- The paper demonstrates a novel multi-modal approach integrating CNN-based audio-visual features with EEG data to enhance ad emotion recognition.
- It shows that CNN-extracted features outperform handcrafted methods, particularly in detecting the valence of emotions.
- User-centric EEG analysis combined with multi-task learning significantly improves ad insertion strategies and personalized advertising.
"Recognition of Advertisement Emotions with Application to Computational Advertising" (1904.01778)
Introduction
The paper "Recognition of Advertisement Emotions with Application to Computational Advertising" addresses a significant gap in the field of Affective Computing by exploring the recognition of emotions conveyed by advertisements (ads) through various modalities. The study integrates content-centric and user-centric approaches to affect recognition (AR) and evaluates their efficacy in facilitating computational advertising. By employing Convolutional Neural Networks (CNNs) and user-centric Electroencephalogram (EEG) responses, it aims to enhance ad insertion strategies in video streaming services.
Affective Ad Dataset Compilation
The authors compiled a novel dataset consisting of 100 diverse advertisements, meticulously curated to evoke coherent emotional responses across different viewers. Affective impressions are garnered from expert and novice annotators, ensuring the dataset's capability to induce emotions consistently. The dataset addresses the emotional dimensions of valence (val) and arousal (asl) based on the circumplex model of affect.

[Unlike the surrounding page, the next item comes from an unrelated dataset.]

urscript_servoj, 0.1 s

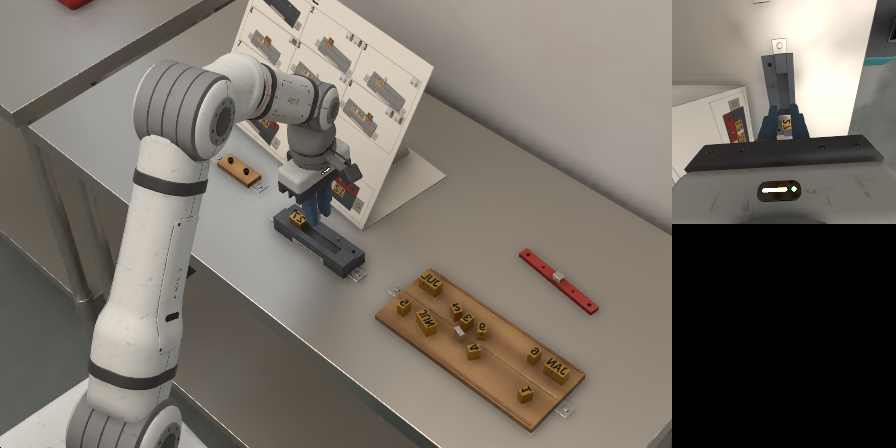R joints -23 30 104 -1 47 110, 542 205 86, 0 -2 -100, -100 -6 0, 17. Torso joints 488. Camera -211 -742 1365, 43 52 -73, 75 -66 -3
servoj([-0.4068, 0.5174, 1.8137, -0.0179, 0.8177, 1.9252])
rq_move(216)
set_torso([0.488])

Content-Centric AR Approaches
The study leverages CNNs for extracting audio-visual features critical for decoding emotions from ads. By employing domain adaptation strategies, the study fine-tunes pre-trained models using a large-scale movie dataset, thus creating content-centric emotion predictors. Results demonstrate that CNN features surpass handcrafted audio-visual features for predicting both asl and val, with substantial improvement noted for valence recognition.
User-Centric AR via EEG
In contrast, user-centric AR is achieved using EEG responses recorded during ad viewings. A deep learning architecture, specifically a three-layer CNN, is trained to encode emotional attributes from EEG data. The analysis reveals that EEG-based features outperform content-based predictors, capturing emotions more effectively. The use of multi-task learning (MTL) further enhances AR performance, exploiting feature similarities among ads with similar emotional attributes.
Integration and Comparative Analysis
The study's findings underscore the complementary nature of content-centric and user-centric AR approaches. By probabilistically fusing classifier outputs from both modalities, the paper achieves superior AR performance compared to unimodal approaches. This integration highlights the potential for leveraging combined insights from content and user data to optimize AR outcomes.
Application to Computational Advertising
The research demonstrates the practical implications of improved AR in computational advertising. By optimizing ad insertion strategies in video streams based on affective relevance, the study enhances ad memorability and viewing experience. A user study confirms that EEG-based strategies achieve the most favorable results, underscoring the importance of user data in personalized advertising applications.
Conclusion
The paper presents a comprehensive evaluation of content-centric and user-centric approaches to AR in advertisements, proposing robust methodologies that significantly enhance computational advertising applications. By demonstrating the superiority of multi-modal AR systems, it lays the groundwork for future research in dynamic emotion recognition and intelligent ad placement. The study's methods offer promising avenues for exploring user experiences in digital advertising, highlighting the potential for AI-driven personalization in multimedia environments.